The attacks continued for five more days, sending nine more ships to the bottom, along with 150 Sailors and officers, 430 tanks, 210 bombers, and some 100,000 tons of other cargo.

Of the initial 35 ships, only 11 reached Arkhangelsk. The disastrous outcome of the convoy demonstrated the difficulty of passing adequate supplies through the Arctic, especially during the summer period of perpetual daylight. PQ-17 was the first combined Anglo-American naval operation under British command in the war—its tragic outcome caused significant friction between the two Allies and the suspension of further convoys until September 1942. Nonetheless, a total of 78 Arctic convoys successfully transported significant amounts of war materiel  to the Soviet Union by the end of the war. The convoys demonstrated the Western Allies' commitment to the Soviet war effort and tied up substantial German naval and air assets.

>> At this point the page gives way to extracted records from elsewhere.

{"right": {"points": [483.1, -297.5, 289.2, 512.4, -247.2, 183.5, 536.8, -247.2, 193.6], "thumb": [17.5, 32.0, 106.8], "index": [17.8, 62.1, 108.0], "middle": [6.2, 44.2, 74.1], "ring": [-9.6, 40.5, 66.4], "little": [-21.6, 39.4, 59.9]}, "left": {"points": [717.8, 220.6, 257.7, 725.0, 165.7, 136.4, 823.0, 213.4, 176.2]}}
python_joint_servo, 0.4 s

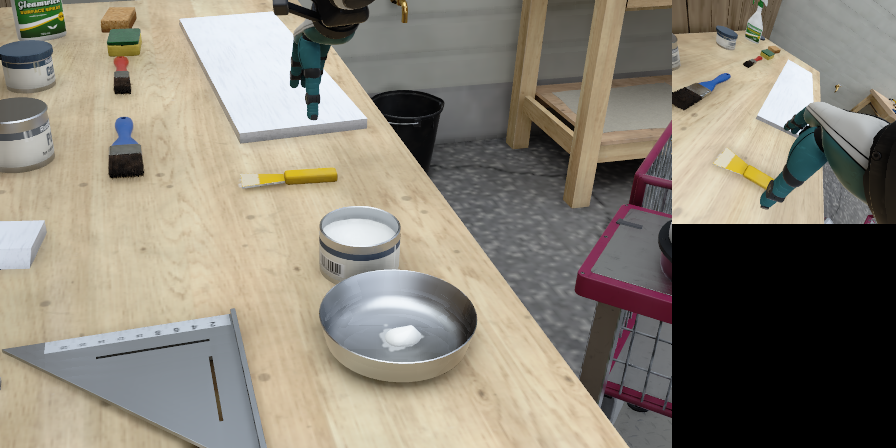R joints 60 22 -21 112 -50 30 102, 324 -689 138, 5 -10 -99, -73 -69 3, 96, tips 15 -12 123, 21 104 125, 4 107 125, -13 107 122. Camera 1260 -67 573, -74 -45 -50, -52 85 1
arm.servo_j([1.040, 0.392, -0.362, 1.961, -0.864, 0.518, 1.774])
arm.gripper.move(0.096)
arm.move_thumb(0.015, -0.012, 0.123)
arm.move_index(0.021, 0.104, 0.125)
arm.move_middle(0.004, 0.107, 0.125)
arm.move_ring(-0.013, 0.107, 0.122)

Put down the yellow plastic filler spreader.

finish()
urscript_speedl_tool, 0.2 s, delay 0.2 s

Read NHHC Historian Mark Evans's essay, "Convoy is to Scatter": Remembering the High Cost of the Arctic Convoys, for more information on arctic convoys. 

                                    PQ-17 vignette by Robert J. Schneller, Ph.D., Naval Historical Center, October 2008 


CONVOY PQ-17, June-July 1942
PQ-17 as it looked while forming off the west coast of Iceland, late June 1942 (NH 61804).

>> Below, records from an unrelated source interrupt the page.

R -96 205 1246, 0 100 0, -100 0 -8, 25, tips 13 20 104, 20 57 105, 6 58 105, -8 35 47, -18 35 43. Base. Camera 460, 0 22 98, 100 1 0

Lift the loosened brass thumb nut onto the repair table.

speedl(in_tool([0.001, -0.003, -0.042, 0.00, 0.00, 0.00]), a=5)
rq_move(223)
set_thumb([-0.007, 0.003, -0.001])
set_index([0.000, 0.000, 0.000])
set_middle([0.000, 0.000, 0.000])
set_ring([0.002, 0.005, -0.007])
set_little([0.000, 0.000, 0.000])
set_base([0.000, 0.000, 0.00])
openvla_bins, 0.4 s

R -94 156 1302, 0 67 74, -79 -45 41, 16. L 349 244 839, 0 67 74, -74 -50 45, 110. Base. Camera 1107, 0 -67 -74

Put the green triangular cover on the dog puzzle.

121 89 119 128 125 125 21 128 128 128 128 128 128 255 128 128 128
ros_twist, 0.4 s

CONVOY PQ-17, June-July 1942
During the passage of the convoy to Russia, a number of PQ-17 ships were hastily camouflaged with white paint to blend with Arctic ice off Spitzbergen, Norway (NH 61807).

Convoy Pq-17, July 1942
A German aerial reconnaissance photo of the convoy underway. The presence of a British cruiser, at left, indicates that the photo was taken before 4 July, when PQ-17 was dispersed (NH 71382).

CONVOY PQ-17, 5 July 1942.
PQ-17 cargo vessel torpedoed by a U-boat north of Norway (NH 71303).

CONVOY PQ-17, 5 July 1942.
Lifeboats from the American steamer Carlton are approached by a U-boat for interrogation purposes. The PQ-17 merchantman was torpedoed and sunk on 5 July (NH 71305).

CONVOY PQ-17, 5 July 1942.
A German U-boat enters a patch of floating debris from a sunken American steamer in the Barents Sea. Flotsam such as a life jacket could reveal intelligence on a ship's name and homeport. Note PQ-17 survivors sitting on wreckage in the middle distance (NH 71306).

CONVOY PQ-17, July 1942.
U-boats returning to their base at Narvik, Norway, following the action against PQ-17 (NH 71316).

Convoy Pq-17, July 1942.
U-boat crewmembers are decorated following the successful attacks on PQ-17 (NH 71429).